In most cases, when trace quantities of dopant vapours are added to IMS instruments, the purpose is to reduce ionization interferences and selectively ionize the target analytes. When doping agents are introduced directly into the drift region rather than into the ionization region of the mobility spectrometer, they modify mobilities through dynamic ion-molecule interactions as they drift through the carrier gas.

As with conventional drift time IMS, doped gases can be used to enhance the FAIMS spectrum obtained¹³⁷. For instance, the CV needed for a particular ion in N₂/O₂ can be calculated using Blanc’s law¹³⁸. However, other gas mixtures, such as CO₂/He, SF₆/He and He/N₂, deviate from Blanc’s law at high fields and have much higher CVs than anticipated¹²⁵. Higher CVs create more focusing due to higher fields and therefore are desired. It was determined that mixtures of gases that greatly varied in molecular weight and cross section, such as He and SF₆, deviated the most from Blanc’s law¹²⁵.

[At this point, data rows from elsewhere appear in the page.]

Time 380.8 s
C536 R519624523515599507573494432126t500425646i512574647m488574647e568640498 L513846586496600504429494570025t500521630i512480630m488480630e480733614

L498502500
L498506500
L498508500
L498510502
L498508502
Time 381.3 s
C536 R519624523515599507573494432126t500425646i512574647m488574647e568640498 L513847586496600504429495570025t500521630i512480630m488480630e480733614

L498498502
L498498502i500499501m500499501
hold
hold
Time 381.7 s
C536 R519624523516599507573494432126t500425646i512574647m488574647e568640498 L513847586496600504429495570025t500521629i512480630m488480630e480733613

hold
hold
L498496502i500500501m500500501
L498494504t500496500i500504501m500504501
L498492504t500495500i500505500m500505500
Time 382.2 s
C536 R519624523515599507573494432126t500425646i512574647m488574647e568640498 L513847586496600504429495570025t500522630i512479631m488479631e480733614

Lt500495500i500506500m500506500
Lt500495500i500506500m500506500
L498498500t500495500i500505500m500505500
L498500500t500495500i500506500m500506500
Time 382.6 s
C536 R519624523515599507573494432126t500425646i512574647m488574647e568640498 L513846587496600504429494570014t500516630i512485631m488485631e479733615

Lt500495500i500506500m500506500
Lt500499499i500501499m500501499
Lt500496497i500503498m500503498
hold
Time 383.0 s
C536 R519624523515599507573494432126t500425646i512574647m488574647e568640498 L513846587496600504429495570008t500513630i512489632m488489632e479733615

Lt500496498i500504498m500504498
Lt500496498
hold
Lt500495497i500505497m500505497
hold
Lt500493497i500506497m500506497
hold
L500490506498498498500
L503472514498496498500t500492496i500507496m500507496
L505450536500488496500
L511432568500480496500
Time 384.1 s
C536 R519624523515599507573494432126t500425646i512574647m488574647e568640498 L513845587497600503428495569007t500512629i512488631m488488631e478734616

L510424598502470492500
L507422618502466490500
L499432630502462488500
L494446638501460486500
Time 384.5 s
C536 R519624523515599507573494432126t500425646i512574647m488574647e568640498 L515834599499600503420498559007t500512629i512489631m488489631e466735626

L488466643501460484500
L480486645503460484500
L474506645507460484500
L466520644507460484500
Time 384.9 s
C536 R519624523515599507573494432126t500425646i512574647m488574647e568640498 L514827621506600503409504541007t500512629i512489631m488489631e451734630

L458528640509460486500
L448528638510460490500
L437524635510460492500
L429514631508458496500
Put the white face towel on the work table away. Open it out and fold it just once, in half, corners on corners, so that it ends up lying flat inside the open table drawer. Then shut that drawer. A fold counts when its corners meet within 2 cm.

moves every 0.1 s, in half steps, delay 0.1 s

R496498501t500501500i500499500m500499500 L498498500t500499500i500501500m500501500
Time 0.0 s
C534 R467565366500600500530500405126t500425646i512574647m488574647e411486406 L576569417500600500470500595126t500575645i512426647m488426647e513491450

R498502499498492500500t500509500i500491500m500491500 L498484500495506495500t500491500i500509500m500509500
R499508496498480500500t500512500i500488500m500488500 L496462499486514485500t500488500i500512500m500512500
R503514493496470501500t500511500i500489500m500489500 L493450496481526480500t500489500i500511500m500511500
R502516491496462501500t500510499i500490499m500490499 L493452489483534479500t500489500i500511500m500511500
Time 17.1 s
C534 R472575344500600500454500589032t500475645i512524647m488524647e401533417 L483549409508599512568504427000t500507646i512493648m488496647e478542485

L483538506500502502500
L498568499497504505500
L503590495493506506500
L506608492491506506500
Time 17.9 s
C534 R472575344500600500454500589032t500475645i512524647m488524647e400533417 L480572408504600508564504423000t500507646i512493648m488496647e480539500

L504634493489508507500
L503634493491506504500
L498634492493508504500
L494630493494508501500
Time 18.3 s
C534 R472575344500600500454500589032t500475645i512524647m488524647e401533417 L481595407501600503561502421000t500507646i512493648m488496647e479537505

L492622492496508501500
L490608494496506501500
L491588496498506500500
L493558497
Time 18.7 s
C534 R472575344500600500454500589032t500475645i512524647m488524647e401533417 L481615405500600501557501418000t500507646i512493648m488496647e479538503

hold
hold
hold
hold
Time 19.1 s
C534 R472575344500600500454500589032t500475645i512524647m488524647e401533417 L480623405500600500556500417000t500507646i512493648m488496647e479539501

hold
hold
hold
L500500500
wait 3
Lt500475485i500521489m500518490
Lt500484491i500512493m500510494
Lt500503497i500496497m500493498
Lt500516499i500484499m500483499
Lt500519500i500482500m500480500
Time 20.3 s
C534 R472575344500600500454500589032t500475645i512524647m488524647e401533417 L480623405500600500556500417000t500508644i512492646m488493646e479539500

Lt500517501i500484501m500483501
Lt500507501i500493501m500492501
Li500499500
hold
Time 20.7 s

3.2 LOW-Field Strength Effects

Ions moving in a gas-phase medium and in the presence of an electric field E, are accelerated due to coulomb forces and slowed due to collisions with molecules of the gas medium. Also, the electrostatic interaction between ions and gas molecules may result in an ion-induced dipole effect, as the electron cloud surrounding the neutral molecule is polarized by the ion inducing a dipole moment to the neutral molecule. Another factor that will affect the ions is the diffusive forces. The low-field strength theories of collisions between ions and neutral molecules are: (1) rigid sphere model; (2) polarization limit model; and (3) 12,4 hard-core potential model. Those models are discussed in detail somewhere else⁵, we will consider solely the main loss factors involved with low-fields.

1. Diffusional loss

Diffusion is the major loss mechanism for ions that have the correct mobility coefficient to traverse the separation region of an IMS or of a FAIMS. The random interactions which ions experience with the neutral carrier flow can lead these ions reaching an electrode surface and neutralizing. The dimensionless diffusion loss D_loss is calculated through¹³⁹:

$$D_{\mathit{\text{loss}}}=1-\text{exp}\left(-\frac{{\pi }^2{k}_{B}TK}{e}\frac{t_{\mathit{\text{res}}}}{g_{\mathit{\text{eff}}}^2}\right)$$ (14)

This diffusion is dependent on a number of factors including the geometry of the filtering region. Figure 12 is constructed from Equation (14) assuming an ion mobility of K = 2.30 cm²·V⁻¹·s⁻¹, corresponding to toluene monomer TH⁺ (with a value of zero being complete ion transmission and a value of unity meaning total signal loss.).

Figure 12.

Diffusion loss at drift times of 2 µs (blue triangles), 20 µs (red circles) and 200 µs (black squares) as dependent on the effective gap.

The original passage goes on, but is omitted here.